Jeux d’argent. L’Assemblée étudie mercredi le projet de loi dérégulant le marché des paris sportifs et du poker sur Internet. Une libéralisation fumeuse et très idéologique, aux répercussions mal calculées, qui suscite des appétits. C’est un drôle de projet de loi que le gouvernement présente aujourd’hui à l’Assemblée nationale. En ce jour où les parlementaires reprennent le chemin de l’Hémicycle, on aurait pu s’attendre à ce qu’ils planchent sur ce qui inquiète le plus les Français : chômage, crise économique, ou même réchauffement climatique. Et puis non. Aujourd’hui, mercredi, c’est paris. Pas le grand. Non, tous les petits et gros paris sportifs qui se jouent au quotidien sur Internet. Jusqu’à présent, hors des points physiques du PMU ou de la Française des Jeux (FDJ), le pronostiqueur du tiercé ou du match de foot du week-end pouvait miser aussi sur internet, via uniquement les sites des monopoles d’État, FDJ ou PMU. Étonnamment, pour le gouvernement, la libéralisation de ce secteur, lancée dans la perspective de la Coupe du monde de foot en juin prochain, prime sur toutes les autres préoccupations du moment.

Bientôt 2 milliards par an

Difficile de trouver une justification qui tienne la route pour cette nouvelle marotte de la majorité. À part des considérations idéologiques et, bien sûr, l’appât du gain. Car le gâteau, jusqu’à présent réduit (autour de 500 millions d’euros par an), ne demande qu’à grossir : de 1,5 à 2 milliards d’euros par an selon le budget. Une centaine de sites Internet sont sur la ligne de départ. Sans compter le mouvement sportif (clubs de foot en tête) et de nombreux médias qui aimeraient bien faire sauter la banque. Au départ, il s’agissait de répondre à une menace émanant de Bruxelles, agacé de voir le marché français encore aux mains de deux entreprises publiques. Et ce alors que d’autres opérateurs en fonction chez nos voisins, eux privés et souvent enregistrés dans des pays fiscalement peu regardants, étaient prêts à bondir sur le portefeuille de nos parieurs en ligne. Une sanction fut bien évoquée contre la France. Elle fut balayée il y a un mois par un arrêt de la Cour européenne de justice, légitimant le monopole d’État sur le marché des jeux en ligne. Dans le droit communautaire donc, rien ne justifie le projet de loi français.

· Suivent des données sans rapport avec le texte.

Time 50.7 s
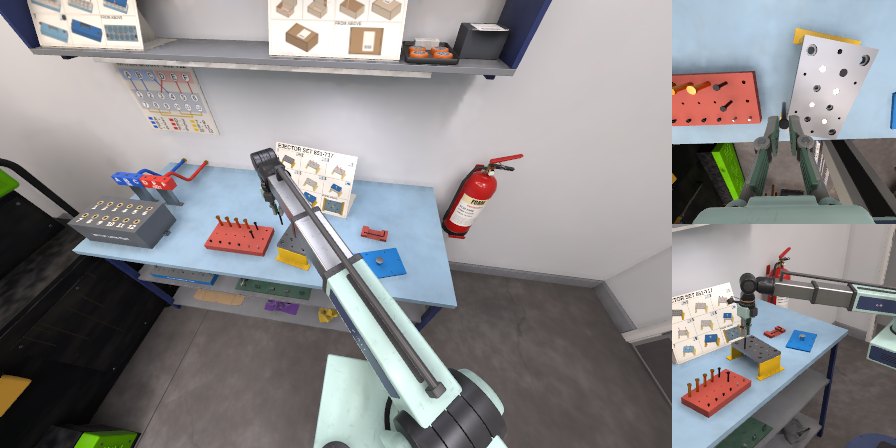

Retour de la polémique HADOPI ?

D’autant plus que, dans un deuxième effet pif-paf, l’arrêt de la Cour européenne balaye l’autre grand argument avancé par les partisans de la libéralisation du secteur. Selon eux, une « ouverture régulée » du marché constituerait l’arme fatale contre les paris illégaux sur Internet. On ferait entrer le loup dans la bergerie, mais en lui limant les crocs. Manque de chance, la haute juridiction estime que seul un monopole d’État est vraiment efficace contre l’argent sale. Car, question garde-fou, si le projet de loi français en contient bien, certains pourraient heurter le Conseil constitutionnel. Notamment le droit confié à la nouvelle Autorité de régulation des jeux en ligne (ARJEL) de bloquer l’accès à des sites ne disposant pas de son agrément. Et ce sans décision de justice. Déjà des associations, telle la Quadrature du Net, montent au créneau contre ce nouveau filtrage du Web. Du coup, le texte des paris sportifs en ligne pourrait faire rebondir les polémiques de la loi HADOPI.

Pire qu’une drogue chimique

Enfin, la quatrième justification prêterait à sourire si le sujet n’était pas si grave. L’ouverture des jeux d’argent en ligne donnerait un coup de fouet, y compris financier, à la lutte contre les addictions. Les 600 000 Français accros pathologiques aux paris sportifs, y compris des mineurs, apprécieront sûrement de voir fleurir de nouveaux sites de paris. Des sites qui auront en plus accès à la publicité. « Il serait aujourd’hui moins dangereux de couvrir de pavot tous les jardins publics de France que d’ouvrir à la publicité des jeux agissant de la même manière que les drogues chimiques », résume la députée socialiste et médecin hospitalo-universitaire, Michèle Delaunay.

La bataille parlementaire s’annonce âpre. La députée communiste Marie-George Buffet demande que ce texte soit « revu en profondeur, afin d’organiser, non pas une ouverture régulée à la concurrence, mais la maîtrise publique d’un secteur à haut risque pour nos concitoyens, en matière de santé publique, de protection des mineurs ou encore d’éthique des compétitions sportives ». Derrière le sujet apparemment anecdotique des paris sportifs sur Internet se cachent en fait des conceptions très différentes de notre société.